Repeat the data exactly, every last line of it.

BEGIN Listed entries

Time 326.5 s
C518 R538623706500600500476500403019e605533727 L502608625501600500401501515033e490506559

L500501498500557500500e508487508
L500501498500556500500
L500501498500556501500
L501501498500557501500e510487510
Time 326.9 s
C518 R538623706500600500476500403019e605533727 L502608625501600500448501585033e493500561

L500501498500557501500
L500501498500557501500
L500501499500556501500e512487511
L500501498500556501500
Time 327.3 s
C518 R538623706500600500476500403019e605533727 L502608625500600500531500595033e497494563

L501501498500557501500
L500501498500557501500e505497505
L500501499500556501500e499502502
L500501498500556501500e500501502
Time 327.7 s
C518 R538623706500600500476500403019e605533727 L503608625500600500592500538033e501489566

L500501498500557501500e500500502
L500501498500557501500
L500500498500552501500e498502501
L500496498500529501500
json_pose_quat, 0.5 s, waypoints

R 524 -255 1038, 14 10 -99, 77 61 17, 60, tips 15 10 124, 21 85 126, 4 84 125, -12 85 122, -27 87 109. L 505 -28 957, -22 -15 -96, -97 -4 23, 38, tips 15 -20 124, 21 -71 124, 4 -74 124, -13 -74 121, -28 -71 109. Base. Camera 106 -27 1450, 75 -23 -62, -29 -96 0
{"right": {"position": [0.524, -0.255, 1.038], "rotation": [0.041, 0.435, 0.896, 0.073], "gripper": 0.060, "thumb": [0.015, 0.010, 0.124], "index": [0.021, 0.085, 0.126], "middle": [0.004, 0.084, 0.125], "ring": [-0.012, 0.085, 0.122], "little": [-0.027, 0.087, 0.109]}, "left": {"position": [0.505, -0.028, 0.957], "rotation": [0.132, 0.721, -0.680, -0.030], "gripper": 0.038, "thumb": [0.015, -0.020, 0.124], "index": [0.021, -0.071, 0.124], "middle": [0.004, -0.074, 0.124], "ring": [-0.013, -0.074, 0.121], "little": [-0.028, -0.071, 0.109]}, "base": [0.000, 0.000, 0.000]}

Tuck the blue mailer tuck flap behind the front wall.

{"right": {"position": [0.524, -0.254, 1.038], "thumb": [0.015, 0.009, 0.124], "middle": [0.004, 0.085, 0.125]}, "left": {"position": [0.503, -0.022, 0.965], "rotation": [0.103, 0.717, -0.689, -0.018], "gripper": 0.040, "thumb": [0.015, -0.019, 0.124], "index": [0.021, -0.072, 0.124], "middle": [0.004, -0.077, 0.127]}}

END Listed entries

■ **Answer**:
Time 326.5 s
C518 R538623706500600500476500403019e605533727 L502608625501600500401501515033e490506559

L500501498500557500500e508487508
L500501498500556500500
L500501498500556501500
L501501498500557501500e510487510
Time 326.9 s
C518 R538623706500600500476500403019e605533727 L502608625501600500448501585033e493500561

L500501498500557501500
L500501498500557501500
L500501499500556501500e512487511
L500501498500556501500
Time 327.3 s
C518 R538623706500600500476500403019e605533727 L502608625500600500531500595033e497494563

L501501498500557501500
L500501498500557501500e505497505
L500501499500556501500e499502502
L500501498500556501500e500501502
Time 327.7 s
C518 R538623706500600500476500403019e605533727 L503608625500600500592500538033e501489566

L500501498500557501500e500500502
L500501498500557501500
L500500498500552501500e498502501
L500496498500529501500
json_pose_quat, 0.5 s, waypoints

R 524 -255 1038, 14 10 -99, 77 61 17, 60, tips 15 10 124, 21 85 126, 4 84 125, -12 85 122, -27 87 109. L 505 -28 957, -22 -15 -96, -97 -4 23, 38, tips 15 -20 124, 21 -71 124, 4 -74 124, -13 -74 121, -28 -71 109. Base. Camera 106 -27 1450, 75 -23 -62, -29 -96 0
{"right": {"position": [0.524, -0.255, 1.038], "rotation": [0.041, 0.435, 0.896, 0.073], "gripper": 0.060, "thumb": [0.015, 0.010, 0.124], "index": [0.021, 0.085, 0.126], "middle": [0.004, 0.084, 0.125], "ring": [-0.012, 0.085, 0.122], "little": [-0.027, 0.087, 0.109]}, "left": {"position": [0.505, -0.028, 0.957], "rotation": [0.132, 0.721, -0.680, -0.030], "gripper": 0.038, "thumb": [0.015, -0.020, 0.124], "index": [0.021, -0.071, 0.124], "middle": [0.004, -0.074, 0.124], "ring": [-0.013, -0.074, 0.121], "little": [-0.028, -0.071, 0.109]}, "base": [0.000, 0.000, 0.000]}

Tuck the blue mailer tuck flap behind the front wall.

{"right": {"position": [0.524, -0.254, 1.038], "thumb": [0.015, 0.009, 0.124], "middle": [0.004, 0.085, 0.125]}, "left": {"position": [0.503, -0.022, 0.965], "rotation": [0.103, 0.717, -0.689, -0.018], "gripper": 0.040, "thumb": [0.015, -0.019, 0.124], "index": [0.021, -0.072, 0.124], "middle": [0.004, -0.077, 0.127]}}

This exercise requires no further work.